What could happen that would invalidate this narrative?
  • The accelerating shift toward modular and API-driven architectures makes large, integrated software suites less attractive, exposing SAP's core ERP business to lower demand and posing a risk to long-term top-line revenue growth.
  • High integration complexity and associated implementation costs may drive customers to more nimble, cloud-native competitors, resulting in increased customer churn and putting downward pressure on recurring revenues and operating margins.
  • Intensifying competition from agile SaaS providers such as Workday and Oracle Cloud threatens SAP's ability to retain enterprise customers, potentially eroding market share and constraining future revenue and earnings growth.
  • The rapid pace of AI and automation adoption in enterprise software may outstrip SAP's innovation cycles, leading to a perception of technological lag and risking long-term relevance, which could translate to reduced revenue growth and net margin compression.
  • Growing regulatory demands around data privacy and digital sovereignty, particularly in key markets like the EU and US, add ongoing compliance costs and operational complexity for SAP, likely pressuring both net earnings and free cash flow in the long term.

Valuation

How have all the factors above been brought together to estimate a fair value?

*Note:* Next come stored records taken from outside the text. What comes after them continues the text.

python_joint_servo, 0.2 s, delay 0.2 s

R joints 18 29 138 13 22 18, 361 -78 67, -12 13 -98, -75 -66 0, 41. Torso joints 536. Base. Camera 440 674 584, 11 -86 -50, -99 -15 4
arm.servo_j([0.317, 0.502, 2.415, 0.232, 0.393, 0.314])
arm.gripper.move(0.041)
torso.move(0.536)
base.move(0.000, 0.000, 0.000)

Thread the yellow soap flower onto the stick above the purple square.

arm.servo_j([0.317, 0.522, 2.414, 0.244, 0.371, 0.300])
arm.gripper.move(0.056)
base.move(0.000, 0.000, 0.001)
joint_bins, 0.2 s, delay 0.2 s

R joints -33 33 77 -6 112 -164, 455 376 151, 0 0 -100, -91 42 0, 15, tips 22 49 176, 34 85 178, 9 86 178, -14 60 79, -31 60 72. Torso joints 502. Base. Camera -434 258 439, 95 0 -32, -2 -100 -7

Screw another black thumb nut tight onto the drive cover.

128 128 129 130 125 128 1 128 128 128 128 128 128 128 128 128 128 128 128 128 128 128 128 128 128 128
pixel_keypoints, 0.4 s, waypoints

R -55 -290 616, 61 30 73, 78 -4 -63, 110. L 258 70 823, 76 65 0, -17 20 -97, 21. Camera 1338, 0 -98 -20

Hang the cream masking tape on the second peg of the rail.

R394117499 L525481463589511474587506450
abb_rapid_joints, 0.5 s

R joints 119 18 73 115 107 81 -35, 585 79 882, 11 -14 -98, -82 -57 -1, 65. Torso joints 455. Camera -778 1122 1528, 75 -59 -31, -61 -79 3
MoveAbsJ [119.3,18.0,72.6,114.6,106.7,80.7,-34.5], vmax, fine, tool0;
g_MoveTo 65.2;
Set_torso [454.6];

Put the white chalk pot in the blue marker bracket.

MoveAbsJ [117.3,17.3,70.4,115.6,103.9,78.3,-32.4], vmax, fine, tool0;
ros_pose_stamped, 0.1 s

  • The assumed bullish price target for SAP is €345.0, which is the highest price target estimate amongst analysts. This valuation is based on what can be assumed as the expectations of SAP's future earnings growth, profit margins and other risk factors from analysts on the bullish end of the spectrum.
  • However, there is a degree of disagreement amongst analysts, with the most bullish reporting a price target of €345.0, and the most bearish reporting a price target of just €192.0.
  • In order for you to agree with the bullish analysts, you'd need to believe that by 2028, revenues will be €53.9 billion, earnings will come to €11.6 billion, and it would be trading on a PE ratio of 41.3x, assuming you use a discount rate of 6.3%.
  • Given the current share price of €254.75, the bullish analyst price target of €345.0 is 26.2% higher.
  • We always encourage you to reach your own conclusions though. So sense check these analyst numbers against your own assumptions and expectations based on your understanding of the business and what you believe is probable.

How well do narratives help inform your perspective?

Disclaimer

AnalystHighTarget is a tool utilizing a Large Language Model (LLM) that ingests data on consensus price targets, forecasted revenue and earnings figures, as well as the transcripts of earnings calls to produce qualitative analysis. The narratives produced by AnalystHighTarget are general in nature and are based solely on analyst data and publicly-available material published by the respective companies. These scenarios are not indicative of the company's future performance and are exploratory in nature. Simply Wall St has no position in the company(s) mentioned. Simply Wall St may provide the securities issuer or related entities with website advertising services for a fee, on an arm's length basis. These relationships have no impact on the way we conduct our business, the content we host, or how our content is served to users. The price targets and estimates used are consensus data, and do not constitute a recommendation to buy or sell any stock, and they do not take account of your objectives, or your financial situation. Note that AnalystHighTarget's analysis may not factor in the latest price-sensitive company announcements or qualitative material.